How Machine Learning and AI are Boosting Marketing Efficiency and Slashing Waste

machine learning

In the not-so-good old days, connecting with in-market car shoppers was a guessing game, at best. Dealers selected the media channels they thought might have the best chances of attracting serious buyers, often relying on no more than past experience, instinct, and maybe a few long-standing relationships with media reps.

That antiquated process was a lot like searching for a needle in a haystack. And dealers frequently came up empty-handed, except for a hand full of hay, while wasting plenty of money along the way.

Today, artificial intelligence and machine learning have changed the game. At the risk of torturing the metaphor, a dealer can now skip the haystack (in this case, a big, generic audience) and go straight to the needles (in-market shoppers looking for specific VINs).  

Today’s machine learning platforms can create those lucrative, all-needle audiences quickly and efficiently, precisely targeting active shoppers with hyper-relevant messaging. Which means dealers can set aside the uncertainty, eliminate the wasted ad spend, and connect directly with shoppers they know are looking for a specific VIN they have in their inventory, right now.

First, some definitions:

While the terms are often used interchangeably today, there is a difference.

Artificial intelligence (AI) is the ability of a machine or system to perform tasks that typically require human intelligence, such as reasoning, generalizing, and making decisions. (Fun fact: while the term has certainly become part of the vernacular in recent years, it was actually coined by a group of computer scientists at Dartmouth in 1956.)

Machine learning, which grew out of AI, uses algorithms to parse and analyze data, finds patterns in the results, and utilizes those patterns to inform decisions and take action. In contrast with AI, machine learning doesn’t require programming (by humans) before it can act.

The rise of the machines.

AI and machine learning are occupying an increasingly important space in the toolkits of marketers everywhere. According to the “State of Marketing” report issued by Salesforce Research, 51% of marketing leaders are already using AI. Of those, 57% say it’s absolutely or very essential in helping their company create 1-to-1 marketing across all customer touchpoints.

Putting patterns to work.

A machine learning marketing platform is on a constant quest to identify patterns in an online shopper’s behavior. It finds those patterns by gathering and analyzing data from multiple sources, such as search behavior. From the resulting analysis, the platform can discern what type of experience and result the consumer is expecting.

Once a machine learning platform has made that determination, it can then provide what it’s “learned” the shopper is looking for, such as detailed information on a specific vehicle. By meeting those needs, dealers are better able to take advantage of micro-moments – the multiple, pivotal points in a shopper’s journey where decisions are made. Winning that sequence of micro-moments completes the connection between the shopper and the dealer.

The new normal.

In the past, seeing this kind of personalized, specific messaging without overtly requesting it might have unsettled many consumers. But Amazon, Netflix, and other businesses thrive (and, some might say, conquer,) by preemptively offering customers more of what they’ve already confirmed they like.

Today, it’s an experience consumers are more than comfortable with. In fact, it’s what they expect.

Targeting, and retargeting, with precision.

Now that algorithms are able to process extensive stores of data to determine which communications will be most effective with a specific shopper at a particular stage in the purchase journey, they’re able to deliver the right message, to the right person, at the right moment, across the purchase journey.

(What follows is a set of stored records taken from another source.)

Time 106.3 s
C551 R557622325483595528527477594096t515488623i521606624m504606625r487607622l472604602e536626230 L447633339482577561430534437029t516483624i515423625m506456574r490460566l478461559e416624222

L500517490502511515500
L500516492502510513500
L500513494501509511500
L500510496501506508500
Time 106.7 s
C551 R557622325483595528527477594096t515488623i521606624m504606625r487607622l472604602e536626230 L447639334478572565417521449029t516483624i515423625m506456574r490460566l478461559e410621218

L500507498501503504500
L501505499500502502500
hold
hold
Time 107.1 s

Over time, the process becomes “smarter,” continually optimizing to achieve better results, more efficiently.

Machine learning can also help “win back” potential customers who have not yet converted. AI-assisted bidding enables marketers to prioritize self-declared likely buyers with aggressive retargeting efforts, across the web and across devices, with the messages predicted to be most compelling.

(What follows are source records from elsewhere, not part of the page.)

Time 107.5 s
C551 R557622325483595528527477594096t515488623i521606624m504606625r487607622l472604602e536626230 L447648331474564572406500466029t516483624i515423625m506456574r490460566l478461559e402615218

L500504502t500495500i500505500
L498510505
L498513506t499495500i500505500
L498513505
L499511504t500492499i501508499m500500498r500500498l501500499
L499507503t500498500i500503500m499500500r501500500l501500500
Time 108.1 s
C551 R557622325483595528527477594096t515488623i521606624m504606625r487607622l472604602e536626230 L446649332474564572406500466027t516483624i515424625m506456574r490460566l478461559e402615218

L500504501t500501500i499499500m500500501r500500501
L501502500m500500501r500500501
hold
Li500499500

Machine learning and AI, made accessible.

Early on, LotLinx understood the power of machine learning and AI to help dealers implement marketing strategies that align directly with their business goals. Our technologies detect low-funnel shoppers who have indicated their interest in a specific car, down to the make, model, year, and even geographic location. The platform can then determine the right time and right place to present that shopper with a VIN-specific ad. From there, the shopper can click through to the vehicle details page, right on the dealer’s website. All that’s left is to guide the sale to completion.

Dealers using LotLinx technologies are proving, on a daily basis, the ability of machine learning and AI to boost engagement, increase ROI, and minimize wasted ad spend.

The freedom to focus.

When dealers choose to put machine learning and AI to work for their marketing strategies, they can then simply specify their inventory turn strategy, and allow technology to take care of the execution. That means they’re better able to focus on managing their inventory and optimizing the sales process. (It also means they can shut the door on that horde of media reps outside their office.)

The future looks bright. And automated.

Once the domain of computer scientists and researchers, the power of machine learning and artificial intelligence is now bringing countless benefits to professionals of all kinds – and that certainly includes automotive marketers. If you haven’t yet explored this powerful tool, now is the time.

Once you’ve experienced the effectiveness and efficiencies these technologies can generate, not to mention the money they can save you, you’ll never look back. (And you certainly won’t miss the haystack.)